Para o presidente do Sindicato Nacional dos Editores de Livros (Snel) e editor da Sextante, Marcos da Veiga Pereira, o aumento no preço vai levar a uma redução na compra dos livros, com consequências trágicas para o mercado. “Não conseguimos uma margem menor do que a de hoje, vamos ter que subir o preço. É inevitável uma diminuição do consumo, e isso, num contexto de recessão e desemprego como o atual, vai ser desastroso”, afirma.

Preço

Outra preocupação é que o aumento de 20% no valor médio reforce a percepção de que o livro é caro – o que, editores garantem, não é verdade. “Desde que conquistamos a isenção de Cofins e PIS, entre 2006 e 2019, o livro teve uma redução média de 35% no seu preço e vem sendo corrigido apenas pela inflação”, afirma Marcos da Veiga Pereira. Ele cita como exemplo um dos sucessos da Sextante, “O Código da Vinci”, de Dan Brown. “Em 2004, quando lançamos, o preço era R$ 39,90. Se trouxer só pela inflação, até 2020, esse valor chegaria próximo a R$ 100, mas ele é vendido com preço de capa de R$ 54,90. Esse foi o quão mais acessível o livro ficou desde então”, defende.

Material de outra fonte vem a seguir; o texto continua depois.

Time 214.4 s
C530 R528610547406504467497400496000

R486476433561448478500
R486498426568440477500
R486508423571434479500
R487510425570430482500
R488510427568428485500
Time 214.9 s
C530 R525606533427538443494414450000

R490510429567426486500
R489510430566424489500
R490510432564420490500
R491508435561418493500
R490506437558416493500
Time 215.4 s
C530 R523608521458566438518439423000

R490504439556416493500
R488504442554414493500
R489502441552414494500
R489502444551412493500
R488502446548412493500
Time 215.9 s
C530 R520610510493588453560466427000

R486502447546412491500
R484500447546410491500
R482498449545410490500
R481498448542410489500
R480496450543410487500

A avaliação é a mesma do proprietário da editora Miguilim e da Livraria da Rua, na Savassi, Alexandre Machado. “Falar que o livro é caro é desprezar o livro. No segmento infantojuvenil, no qual a Miguilim atua, existe muito zelo para sair tudo perfeito, com detalhes como ilustração, design e qualidade do papel. O preço não é caro, mas qualquer tributo dificulta bastante”, pondera.

Articulação

Como o PL 3.887/2020 já está na Câmara dos Deputados, o setor agora conta com a mobilização de parlamentares para evitar que a proposta seja aprovada. A expectativa, por enquanto, é positiva. “Nossa argumentação está forte. Não paramos de conversar com deputados e senadores, e a maioria é simpática à nossa causa”, afirma Vitor Tavares.

“Em termos de dinheiro, é muito pouco para o governo”, avalia Alencar Perdigão, da livraria Quixote, também na Savassi. Ele ressalta que boa parte das ações contra a medida está sendo feita por leitores. “O público está muito mobilizado. Essas pessoas que gostam dos livros, das livrarias, estão se mexendo, e as manifestações estão muito bacanas. Não deve ser aprovado não”, conclui, otimista.

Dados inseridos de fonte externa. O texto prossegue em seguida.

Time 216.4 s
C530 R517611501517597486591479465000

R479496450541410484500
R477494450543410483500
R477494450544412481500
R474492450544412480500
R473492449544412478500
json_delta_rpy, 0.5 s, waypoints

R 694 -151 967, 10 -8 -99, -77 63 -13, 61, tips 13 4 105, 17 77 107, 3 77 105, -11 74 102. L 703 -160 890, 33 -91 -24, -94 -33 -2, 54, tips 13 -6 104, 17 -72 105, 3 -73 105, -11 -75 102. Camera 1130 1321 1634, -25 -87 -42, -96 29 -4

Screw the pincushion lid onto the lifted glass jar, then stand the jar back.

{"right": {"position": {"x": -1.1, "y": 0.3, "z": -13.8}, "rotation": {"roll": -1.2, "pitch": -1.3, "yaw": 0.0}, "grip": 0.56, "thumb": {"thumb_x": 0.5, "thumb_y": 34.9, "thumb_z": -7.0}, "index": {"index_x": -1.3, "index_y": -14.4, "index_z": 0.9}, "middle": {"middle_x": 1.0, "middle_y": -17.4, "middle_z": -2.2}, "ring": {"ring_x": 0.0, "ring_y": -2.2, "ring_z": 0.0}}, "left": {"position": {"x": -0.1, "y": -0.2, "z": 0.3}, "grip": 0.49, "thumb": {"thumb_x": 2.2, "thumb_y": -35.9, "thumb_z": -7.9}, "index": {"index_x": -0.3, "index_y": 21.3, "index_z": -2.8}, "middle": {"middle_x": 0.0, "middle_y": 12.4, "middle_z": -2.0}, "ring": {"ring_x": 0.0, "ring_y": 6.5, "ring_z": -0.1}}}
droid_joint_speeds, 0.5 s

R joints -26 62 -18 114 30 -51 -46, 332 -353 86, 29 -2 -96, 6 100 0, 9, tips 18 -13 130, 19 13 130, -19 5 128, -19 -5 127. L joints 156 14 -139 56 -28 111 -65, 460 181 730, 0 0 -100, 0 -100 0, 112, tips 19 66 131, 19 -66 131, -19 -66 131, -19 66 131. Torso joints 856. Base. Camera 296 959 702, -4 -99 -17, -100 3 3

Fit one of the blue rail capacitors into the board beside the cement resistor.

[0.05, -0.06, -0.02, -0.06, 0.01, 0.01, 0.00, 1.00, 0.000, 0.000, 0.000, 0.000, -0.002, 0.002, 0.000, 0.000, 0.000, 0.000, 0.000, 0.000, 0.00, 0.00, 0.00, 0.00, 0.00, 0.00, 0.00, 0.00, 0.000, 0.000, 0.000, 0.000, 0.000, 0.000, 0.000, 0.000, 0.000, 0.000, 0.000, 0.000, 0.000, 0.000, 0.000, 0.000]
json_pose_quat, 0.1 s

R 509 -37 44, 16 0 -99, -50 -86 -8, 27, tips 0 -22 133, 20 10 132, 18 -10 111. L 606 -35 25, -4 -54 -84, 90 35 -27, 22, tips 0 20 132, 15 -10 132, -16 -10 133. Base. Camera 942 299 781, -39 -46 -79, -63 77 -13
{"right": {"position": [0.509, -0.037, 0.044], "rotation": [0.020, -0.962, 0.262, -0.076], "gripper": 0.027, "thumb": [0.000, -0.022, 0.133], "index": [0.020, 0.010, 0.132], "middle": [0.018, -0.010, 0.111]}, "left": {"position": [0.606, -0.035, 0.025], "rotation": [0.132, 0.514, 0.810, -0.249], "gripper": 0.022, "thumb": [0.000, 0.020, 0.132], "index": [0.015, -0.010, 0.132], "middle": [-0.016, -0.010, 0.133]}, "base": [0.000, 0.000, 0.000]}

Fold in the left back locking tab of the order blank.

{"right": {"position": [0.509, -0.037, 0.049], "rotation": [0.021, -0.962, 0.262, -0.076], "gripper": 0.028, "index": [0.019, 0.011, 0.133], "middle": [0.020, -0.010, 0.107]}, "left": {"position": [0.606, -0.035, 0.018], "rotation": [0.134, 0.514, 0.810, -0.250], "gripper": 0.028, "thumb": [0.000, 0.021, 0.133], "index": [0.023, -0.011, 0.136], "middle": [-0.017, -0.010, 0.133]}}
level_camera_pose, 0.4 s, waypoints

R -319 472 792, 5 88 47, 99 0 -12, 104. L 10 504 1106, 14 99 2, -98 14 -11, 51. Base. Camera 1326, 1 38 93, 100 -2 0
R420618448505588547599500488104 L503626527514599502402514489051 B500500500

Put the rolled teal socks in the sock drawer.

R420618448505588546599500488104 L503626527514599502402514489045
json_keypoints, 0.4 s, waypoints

Guedes propõe que governo decida leitura dos mais pobres

Durante audiência no Congresso Nacional no início de agosto, o ministro da Economia, Paulo Guedes, sugeriu que a distribuição gratuita de livros pode ser uma alternativa para o aumento dos preços que fatalmente acontecerá. “Vamos dar o livro de graça para o mais frágil, para o mais pobre, e não isentar quem pode muito bem pagar um livro”, afirmou Guedes, na ocasião.

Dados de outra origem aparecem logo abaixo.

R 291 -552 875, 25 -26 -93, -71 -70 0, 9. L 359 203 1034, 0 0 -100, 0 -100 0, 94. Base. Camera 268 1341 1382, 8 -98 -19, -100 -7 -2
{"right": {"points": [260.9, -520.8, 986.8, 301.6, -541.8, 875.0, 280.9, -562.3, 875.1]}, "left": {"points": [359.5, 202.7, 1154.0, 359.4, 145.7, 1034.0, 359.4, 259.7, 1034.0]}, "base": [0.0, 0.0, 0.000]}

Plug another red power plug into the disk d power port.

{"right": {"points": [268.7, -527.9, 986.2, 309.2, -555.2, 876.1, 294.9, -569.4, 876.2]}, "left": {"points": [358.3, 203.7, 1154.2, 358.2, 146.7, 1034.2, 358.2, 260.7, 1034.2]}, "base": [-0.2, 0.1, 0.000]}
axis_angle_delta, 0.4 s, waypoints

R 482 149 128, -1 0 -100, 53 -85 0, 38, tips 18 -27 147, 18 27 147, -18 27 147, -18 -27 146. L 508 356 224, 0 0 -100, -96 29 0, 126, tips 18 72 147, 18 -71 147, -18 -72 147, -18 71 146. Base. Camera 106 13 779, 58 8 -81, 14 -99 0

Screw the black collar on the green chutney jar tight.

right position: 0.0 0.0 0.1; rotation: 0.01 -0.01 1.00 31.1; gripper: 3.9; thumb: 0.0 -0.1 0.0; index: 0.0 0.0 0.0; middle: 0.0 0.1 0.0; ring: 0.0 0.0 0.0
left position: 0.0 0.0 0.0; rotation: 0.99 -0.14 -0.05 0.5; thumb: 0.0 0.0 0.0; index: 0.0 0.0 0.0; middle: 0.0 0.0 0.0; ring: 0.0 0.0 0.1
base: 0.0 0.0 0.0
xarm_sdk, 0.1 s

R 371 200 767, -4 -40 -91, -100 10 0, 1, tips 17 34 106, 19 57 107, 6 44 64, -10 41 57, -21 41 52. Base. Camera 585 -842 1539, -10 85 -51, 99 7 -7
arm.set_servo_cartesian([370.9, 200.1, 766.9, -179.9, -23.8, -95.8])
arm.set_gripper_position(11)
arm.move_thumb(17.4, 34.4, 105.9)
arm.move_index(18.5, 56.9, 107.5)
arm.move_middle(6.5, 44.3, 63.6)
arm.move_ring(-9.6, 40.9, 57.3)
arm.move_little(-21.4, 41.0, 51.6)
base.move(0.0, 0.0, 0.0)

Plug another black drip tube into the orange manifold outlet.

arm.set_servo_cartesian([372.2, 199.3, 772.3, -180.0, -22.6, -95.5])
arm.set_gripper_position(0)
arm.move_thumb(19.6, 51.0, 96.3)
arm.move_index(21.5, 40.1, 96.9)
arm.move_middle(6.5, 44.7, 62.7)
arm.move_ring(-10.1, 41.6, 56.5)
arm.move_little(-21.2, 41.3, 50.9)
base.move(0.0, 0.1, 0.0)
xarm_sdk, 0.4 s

A sugestão, porém, é rejeitada pelo setor, que teme a restrição nas escolhas das obras. “Quais são os livros que serão doados, quem vai fazer essa curadoria? É muito diferente do livro didático, que hoje tem que cumprir parâmetros do Ministério da Educação (MEC)”. O ideal é que cada um possa escolher o que quiser ler”, critica Vitor Tavares, presidente da Câmara Brasileira do Livro (CBL).

Por meio de nota, o Ministério da Economia afirmou que a nova CBS tem como pressuposto a não concessão de benefícios. “Nesse sentido, foram eliminadas as hipóteses de alíquota zero (eram mais de cem) antes previstas para a contribuição para o PIS/Pasep e a Cofins. Assim, foi também eliminada a alíquota zero que se aplicava nas operações com livros”, explicou a pasta.

Questionamentos

Apesar de questionado, o Ministério da Economia evitou se posicionar sobre as manifestações de leitores e entidades livreiras, que apontam os prejuízos que serão causados pela cobrança do tributo para a cultura e a educação do país.